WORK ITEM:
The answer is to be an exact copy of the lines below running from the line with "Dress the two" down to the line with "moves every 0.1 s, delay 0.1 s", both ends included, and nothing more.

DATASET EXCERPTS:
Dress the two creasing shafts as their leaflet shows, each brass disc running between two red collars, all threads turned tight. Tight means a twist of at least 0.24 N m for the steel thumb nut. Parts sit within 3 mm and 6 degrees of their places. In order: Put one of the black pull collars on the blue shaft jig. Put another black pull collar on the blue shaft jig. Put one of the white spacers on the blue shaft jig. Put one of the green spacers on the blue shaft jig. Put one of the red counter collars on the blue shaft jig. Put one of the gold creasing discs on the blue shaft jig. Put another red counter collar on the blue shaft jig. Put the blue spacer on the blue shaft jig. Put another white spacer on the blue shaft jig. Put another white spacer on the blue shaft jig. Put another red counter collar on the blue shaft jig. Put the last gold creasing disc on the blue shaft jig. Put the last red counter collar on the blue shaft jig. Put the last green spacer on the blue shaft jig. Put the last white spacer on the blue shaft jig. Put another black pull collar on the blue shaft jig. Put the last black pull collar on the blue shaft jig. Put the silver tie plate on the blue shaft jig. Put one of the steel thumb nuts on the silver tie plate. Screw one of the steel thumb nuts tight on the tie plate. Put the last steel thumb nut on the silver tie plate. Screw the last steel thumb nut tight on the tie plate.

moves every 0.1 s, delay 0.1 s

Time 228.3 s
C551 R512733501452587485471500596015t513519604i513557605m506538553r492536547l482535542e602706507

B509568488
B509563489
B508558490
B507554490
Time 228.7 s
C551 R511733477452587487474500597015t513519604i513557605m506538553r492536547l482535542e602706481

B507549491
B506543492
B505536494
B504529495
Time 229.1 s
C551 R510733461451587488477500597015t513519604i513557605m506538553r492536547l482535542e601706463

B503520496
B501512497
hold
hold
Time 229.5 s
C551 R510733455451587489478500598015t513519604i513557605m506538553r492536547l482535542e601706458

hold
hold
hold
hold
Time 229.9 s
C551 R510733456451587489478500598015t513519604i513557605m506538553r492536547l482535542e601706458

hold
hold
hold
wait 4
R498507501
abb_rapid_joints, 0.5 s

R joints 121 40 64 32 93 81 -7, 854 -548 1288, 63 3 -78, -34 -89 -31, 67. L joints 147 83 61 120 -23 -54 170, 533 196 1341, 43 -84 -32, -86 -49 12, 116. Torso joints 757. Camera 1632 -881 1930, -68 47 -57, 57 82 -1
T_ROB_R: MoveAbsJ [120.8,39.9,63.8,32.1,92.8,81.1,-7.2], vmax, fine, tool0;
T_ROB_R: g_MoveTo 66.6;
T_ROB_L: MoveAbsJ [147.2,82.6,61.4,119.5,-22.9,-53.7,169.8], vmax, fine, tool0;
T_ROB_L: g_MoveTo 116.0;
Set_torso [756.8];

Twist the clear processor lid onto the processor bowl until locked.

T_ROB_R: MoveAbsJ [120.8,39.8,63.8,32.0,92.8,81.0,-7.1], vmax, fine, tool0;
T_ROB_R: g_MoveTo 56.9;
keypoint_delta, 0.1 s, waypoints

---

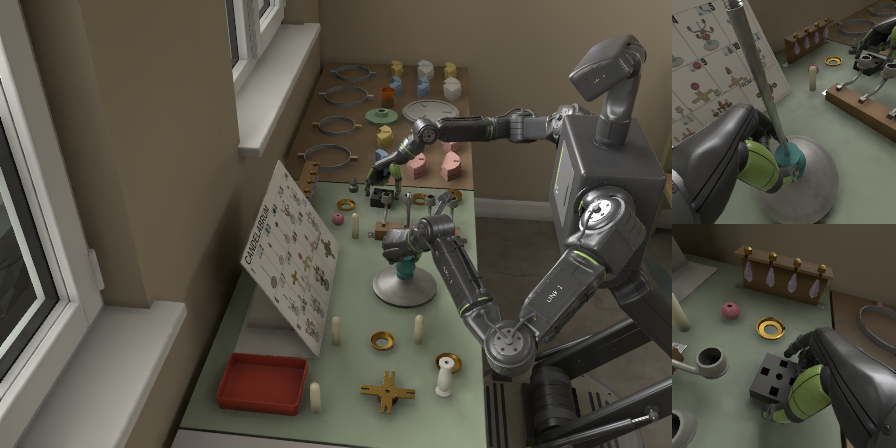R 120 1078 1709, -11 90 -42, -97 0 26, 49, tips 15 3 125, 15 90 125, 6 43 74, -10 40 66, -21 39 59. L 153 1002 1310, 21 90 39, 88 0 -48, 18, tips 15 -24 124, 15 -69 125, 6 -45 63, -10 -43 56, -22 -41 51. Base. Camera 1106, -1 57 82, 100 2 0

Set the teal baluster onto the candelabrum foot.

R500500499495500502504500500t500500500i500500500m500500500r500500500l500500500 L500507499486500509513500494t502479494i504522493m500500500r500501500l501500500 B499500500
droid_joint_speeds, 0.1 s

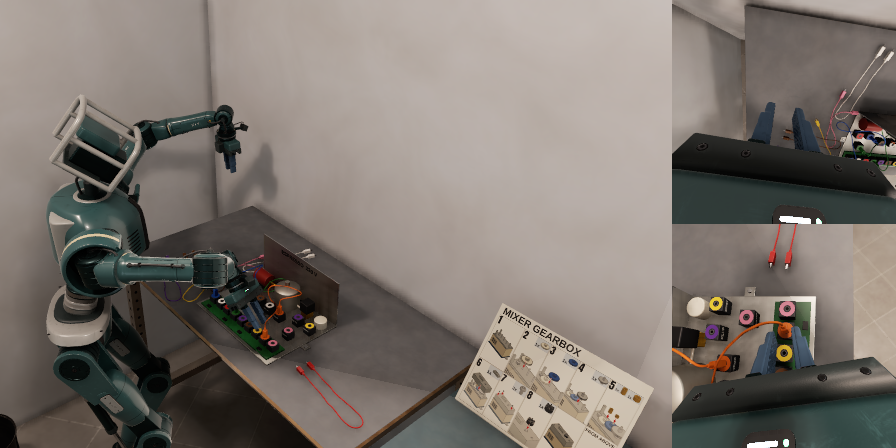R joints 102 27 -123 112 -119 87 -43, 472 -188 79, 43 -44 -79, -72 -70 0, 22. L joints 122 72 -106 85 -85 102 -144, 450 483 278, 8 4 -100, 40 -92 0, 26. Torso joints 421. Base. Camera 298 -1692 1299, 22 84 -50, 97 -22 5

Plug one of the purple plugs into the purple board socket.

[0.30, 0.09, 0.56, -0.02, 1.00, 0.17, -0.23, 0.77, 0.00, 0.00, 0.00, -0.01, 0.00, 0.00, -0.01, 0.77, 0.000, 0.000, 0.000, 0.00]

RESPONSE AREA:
Dress the two creasing shafts as their leaflet shows, each brass disc running between two red collars, all threads turned tight. Tight means a twist of at least 0.24 N m for the steel thumb nut. Parts sit within 3 mm and 6 degrees of their places. In order: Put one of the black pull collars on the blue shaft jig. Put another black pull collar on the blue shaft jig. Put one of the white spacers on the blue shaft jig. Put one of the green spacers on the blue shaft jig. Put one of the red counter collars on the blue shaft jig. Put one of the gold creasing discs on the blue shaft jig. Put another red counter collar on the blue shaft jig. Put the blue spacer on the blue shaft jig. Put another white spacer on the blue shaft jig. Put another white spacer on the blue shaft jig. Put another red counter collar on the blue shaft jig. Put the last gold creasing disc on the blue shaft jig. Put the last red counter collar on the blue shaft jig. Put the last green spacer on the blue shaft jig. Put the last white spacer on the blue shaft jig. Put another black pull collar on the blue shaft jig. Put the last black pull collar on the blue shaft jig. Put the silver tie plate on the blue shaft jig. Put one of the steel thumb nuts on the silver tie plate. Screw one of the steel thumb nuts tight on the tie plate. Put the last steel thumb nut on the silver tie plate. Screw the last steel thumb nut tight on the tie plate.

moves every 0.1 s, delay 0.1 s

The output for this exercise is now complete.